We have all been in situations where we went to a doctor when we’re feeling unwell and after finding out the consultation fee, we think that it would have been much better to just have waited out the illness. MachineHack’s latest hackathon now gives you a chance to model and predict doctor’s fee. You can use this article to submit your first solution and then go on to create awesome and better models.
1) Open your favourite browser and go to https://www.machinehack.com/course/predict-a-doctors-consultation-fees-hackathon/
2) Click the login button on the top right corner. If you are a new user click on sign up and register on MachineHack with your email, otherwise enter your email and password and click “log in”.

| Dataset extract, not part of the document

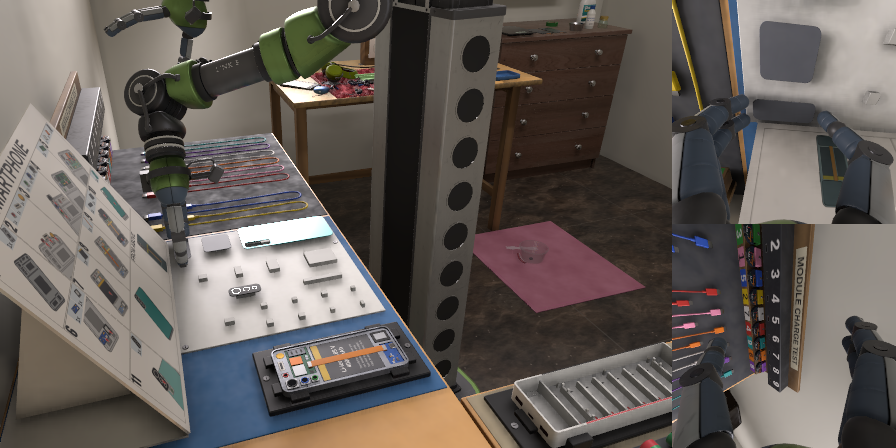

3) After logging in, click on “Hackathons” which will take you to the “All Hackathons” page. There, choose our latest hackathon “Predict A Doctor’s Consultation Fee Hackathon ”. Read through each of the highlighted sections of the Hackathon to understand the problem clearly.
4) Click on “Start Hackathon” to enter the challenge, read through the rules and click on “Start Course” which will take you to the submission page
5) Downloading the data and submitting your solution: In the submission page, the training set, test set and sample submission can be downloaded from the “Attachment” section and your submissions can be made by following the submit link in the “Assignment” section as highlighted below.
Caution:
After you click on “Finish Hackathon” you cannot submit any more entries. Finish the hackathon only when you have no more submissions to make.
Solving The Predict A Doctor’s Consultation Fee Hackathon
A. Understanding the problem
Predict A Doctor’s Consultation Fee Hackathon is about predicting the fee a doctor will charge for consultation based on the following features.
Qualification: Qualification and degrees held by the doctor
Experience: Experience of the doctor in years
Rating: Rating given by patients
Profile: Type of the doctor
Miscellaeous_Info: Extra information about the doctor
Place: Area and the city where the doctor is located.
Since we are going to predict whole numbers, the problem is a regression problem.
B. Data Cleaning
Data Cleaning and pre-processing is an essential part of creating any machine learning model. The cleaner the data the better the prediction. The data provided is raw and may contain missing values or fields. Make sure to clean your data before you start building your models.
Follow the link to get yourself started with Data Preprocessing in Python and R.
C. Coding Your First Regression Problem
import pandas as pd
training_set = pd.read_excel("Final_Train.xlsx")
test_set = pd.read_excel("Final_Test.xlsx")
X_train = training_set.iloc[:,0:6].values
Y_train = training_set.iloc[:,-1].values
X_test = test_set.iloc[:,0:6].values
# Data Preprocessing
"""Follow the instructions at :
https://analyticsindiamag.com/data-pre-processing-in-python/ to perform Data-Preprocessing or Cleaning"""
# Using Decision Tree Regressor to Predict the Doctor Fees
#importing the library for Decision Tree Regressor
from sklearn.tree import DecisionTreeRegressor
#Initializing the Deision Tree Regressor
dtr = DecisionTreeRegressor()
# Fitting the Decision Tree Regressor with training Data
dtr.fit(X_train,Y_train)
# Predicting the values(Fees) for Test Data
Y_pred_dtr = scaler.inverse_transform(dtr.predict(X_test))
"""NOTE:scaler.inverse_transform is used to inverse the scaling"""
# Saving the Predicted values in to an Excel file
pd.DataFrame(Y_pred_dtr, columns = ['Fees']).to_excel("predictions_tree.xlsx", index = False)
D. Submitting your solution
Go to the submission page as shown in step 5 above and click on “Submit Doctor’s Fees” in the “Assignment” section. Select the file you want to upload, add a comment and click on “Submit Assignment”.
E. Checking your Score
Check the hackathon’s leaderboard. The scores of your submission will be updated within five minutes after submission.